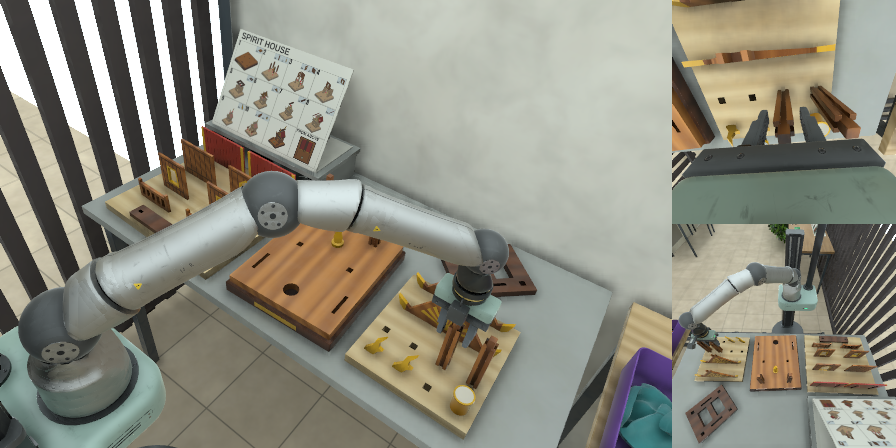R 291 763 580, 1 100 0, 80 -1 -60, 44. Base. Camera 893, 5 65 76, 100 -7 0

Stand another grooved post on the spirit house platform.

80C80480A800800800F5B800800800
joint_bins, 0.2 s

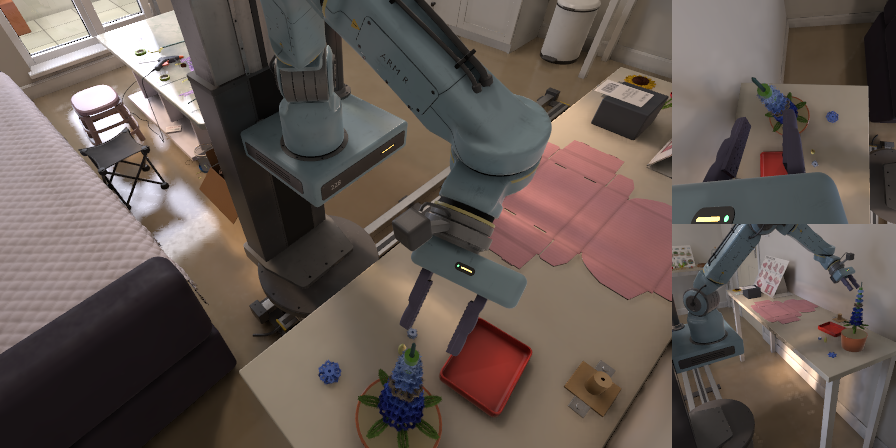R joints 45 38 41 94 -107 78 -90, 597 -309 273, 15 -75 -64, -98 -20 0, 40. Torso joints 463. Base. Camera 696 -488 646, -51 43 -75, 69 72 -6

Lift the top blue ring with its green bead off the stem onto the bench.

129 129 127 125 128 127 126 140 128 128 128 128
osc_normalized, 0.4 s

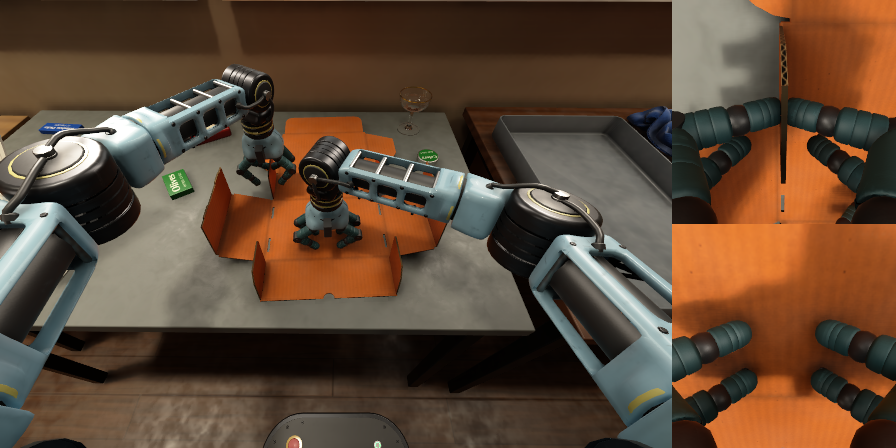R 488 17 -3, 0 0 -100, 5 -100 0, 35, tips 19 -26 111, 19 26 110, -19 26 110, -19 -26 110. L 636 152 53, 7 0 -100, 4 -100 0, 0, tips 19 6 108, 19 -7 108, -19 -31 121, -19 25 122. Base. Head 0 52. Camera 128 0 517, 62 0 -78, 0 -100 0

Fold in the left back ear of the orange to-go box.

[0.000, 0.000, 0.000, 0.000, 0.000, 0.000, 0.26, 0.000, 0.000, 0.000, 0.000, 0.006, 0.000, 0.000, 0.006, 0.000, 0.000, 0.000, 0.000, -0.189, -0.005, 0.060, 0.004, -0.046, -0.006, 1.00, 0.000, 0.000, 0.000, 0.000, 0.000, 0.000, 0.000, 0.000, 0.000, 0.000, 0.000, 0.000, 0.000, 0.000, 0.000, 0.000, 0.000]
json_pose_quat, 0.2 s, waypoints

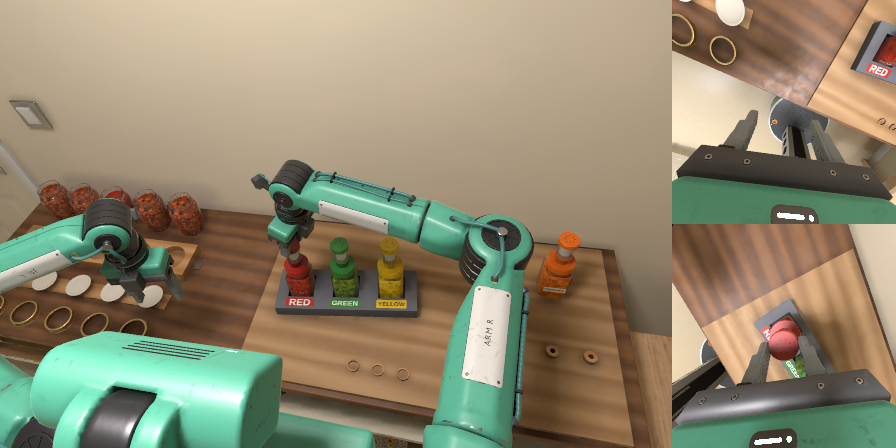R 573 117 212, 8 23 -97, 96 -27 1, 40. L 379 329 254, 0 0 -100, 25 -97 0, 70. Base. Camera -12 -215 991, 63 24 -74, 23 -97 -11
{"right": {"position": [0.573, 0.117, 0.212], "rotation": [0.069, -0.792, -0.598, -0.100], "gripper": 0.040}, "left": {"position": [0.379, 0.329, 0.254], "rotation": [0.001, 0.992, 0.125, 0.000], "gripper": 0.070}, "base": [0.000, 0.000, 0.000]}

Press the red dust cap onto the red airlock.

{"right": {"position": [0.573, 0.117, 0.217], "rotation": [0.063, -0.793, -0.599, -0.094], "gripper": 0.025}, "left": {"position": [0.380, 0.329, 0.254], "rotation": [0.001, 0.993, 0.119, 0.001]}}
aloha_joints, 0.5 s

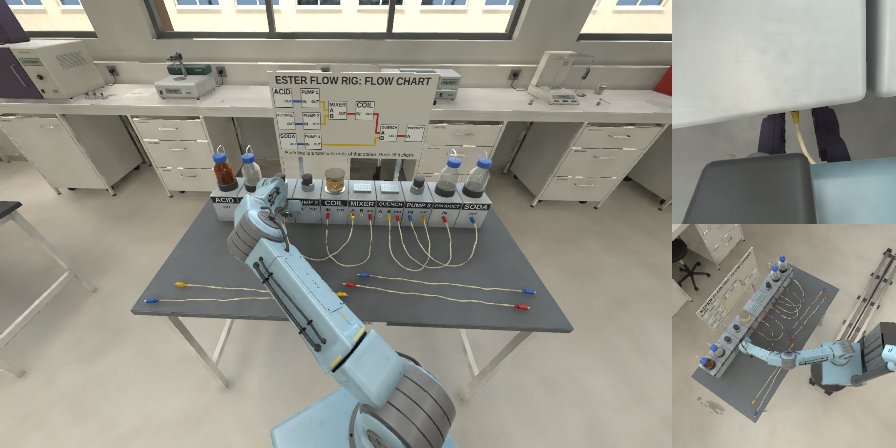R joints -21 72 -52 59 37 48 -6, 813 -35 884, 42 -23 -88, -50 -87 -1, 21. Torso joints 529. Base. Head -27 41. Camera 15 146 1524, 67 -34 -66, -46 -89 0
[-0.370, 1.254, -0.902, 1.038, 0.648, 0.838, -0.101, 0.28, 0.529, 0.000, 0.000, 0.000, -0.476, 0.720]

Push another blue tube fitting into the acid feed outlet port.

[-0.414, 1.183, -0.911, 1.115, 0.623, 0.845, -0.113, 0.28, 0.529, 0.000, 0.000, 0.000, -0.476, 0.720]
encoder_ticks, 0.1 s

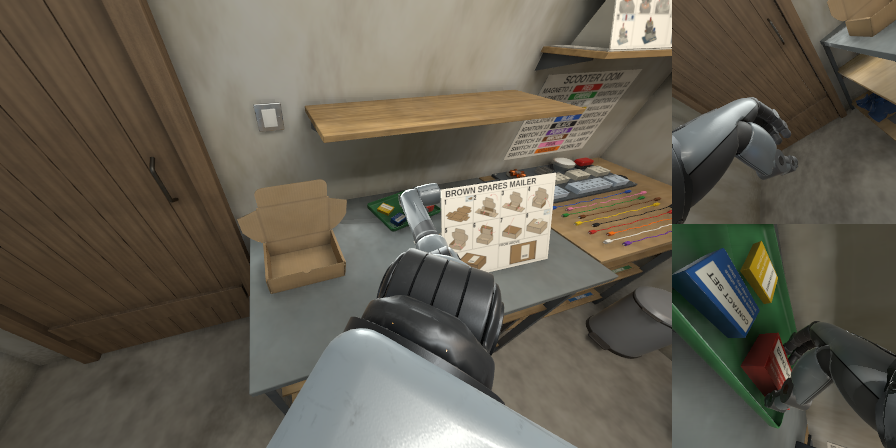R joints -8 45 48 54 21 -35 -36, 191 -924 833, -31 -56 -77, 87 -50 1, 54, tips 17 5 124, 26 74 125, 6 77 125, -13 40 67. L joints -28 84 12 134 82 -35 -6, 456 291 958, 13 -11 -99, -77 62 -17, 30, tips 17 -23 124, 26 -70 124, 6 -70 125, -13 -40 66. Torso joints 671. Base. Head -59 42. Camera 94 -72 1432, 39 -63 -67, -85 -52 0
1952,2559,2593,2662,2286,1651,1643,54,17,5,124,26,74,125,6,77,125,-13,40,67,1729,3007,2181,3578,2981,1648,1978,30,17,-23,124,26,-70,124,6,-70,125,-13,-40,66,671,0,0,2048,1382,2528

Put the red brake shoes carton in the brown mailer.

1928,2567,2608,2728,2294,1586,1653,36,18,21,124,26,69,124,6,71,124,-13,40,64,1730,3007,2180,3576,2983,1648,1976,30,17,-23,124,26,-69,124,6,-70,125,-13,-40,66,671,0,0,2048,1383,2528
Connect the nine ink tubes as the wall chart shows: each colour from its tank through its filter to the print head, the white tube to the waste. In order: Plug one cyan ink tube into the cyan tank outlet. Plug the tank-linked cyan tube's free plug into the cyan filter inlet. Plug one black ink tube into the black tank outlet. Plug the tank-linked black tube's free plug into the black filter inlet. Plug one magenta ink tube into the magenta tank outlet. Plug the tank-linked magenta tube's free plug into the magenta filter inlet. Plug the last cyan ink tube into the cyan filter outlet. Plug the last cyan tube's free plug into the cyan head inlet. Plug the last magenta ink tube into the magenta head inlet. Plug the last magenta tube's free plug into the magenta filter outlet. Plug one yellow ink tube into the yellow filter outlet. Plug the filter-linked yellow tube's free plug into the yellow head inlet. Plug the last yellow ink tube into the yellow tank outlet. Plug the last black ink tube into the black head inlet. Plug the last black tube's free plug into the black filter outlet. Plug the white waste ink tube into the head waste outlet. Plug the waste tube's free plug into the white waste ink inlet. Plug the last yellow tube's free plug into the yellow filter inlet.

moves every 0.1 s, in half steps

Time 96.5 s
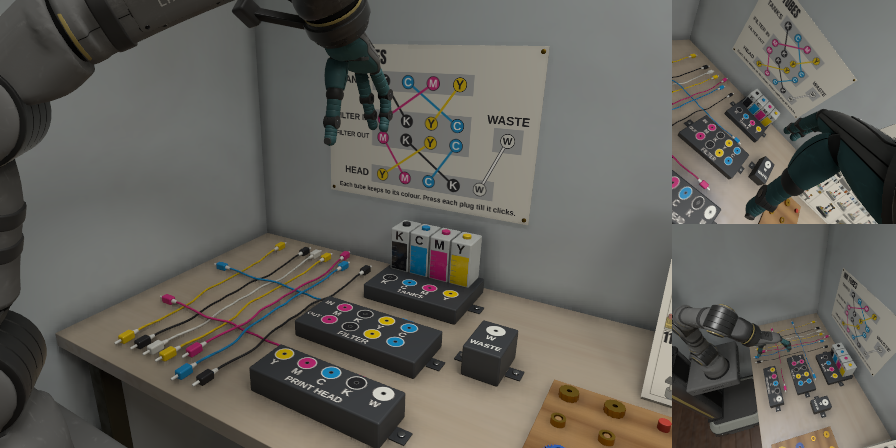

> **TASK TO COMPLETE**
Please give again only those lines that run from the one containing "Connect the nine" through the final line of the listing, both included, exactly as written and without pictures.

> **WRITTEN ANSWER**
Connect the nine ink tubes as the wall chart shows: each colour from its tank through its filter to the print head, the white tube to the waste. In order: Plug one cyan ink tube into the cyan tank outlet. Plug the tank-linked cyan tube's free plug into the cyan filter inlet. Plug one black ink tube into the black tank outlet. Plug the tank-linked black tube's free plug into the black filter inlet. Plug one magenta ink tube into the magenta tank outlet. Plug the tank-linked magenta tube's free plug into the magenta filter inlet. Plug the last cyan ink tube into the cyan filter outlet. Plug the last cyan tube's free plug into the cyan head inlet. Plug the last magenta ink tube into the magenta head inlet. Plug the last magenta tube's free plug into the magenta filter outlet. Plug one yellow ink tube into the yellow filter outlet. Plug the filter-linked yellow tube's free plug into the yellow head inlet. Plug the last yellow ink tube into the yellow tank outlet. Plug the last black ink tube into the black head inlet. Plug the last black tube's free plug into the black filter outlet. Plug the white waste ink tube into the head waste outlet. Plug the waste tube's free plug into the white waste ink inlet. Plug the last yellow tube's free plug into the yellow filter inlet.

moves every 0.1 s, in half steps

Time 96.5 s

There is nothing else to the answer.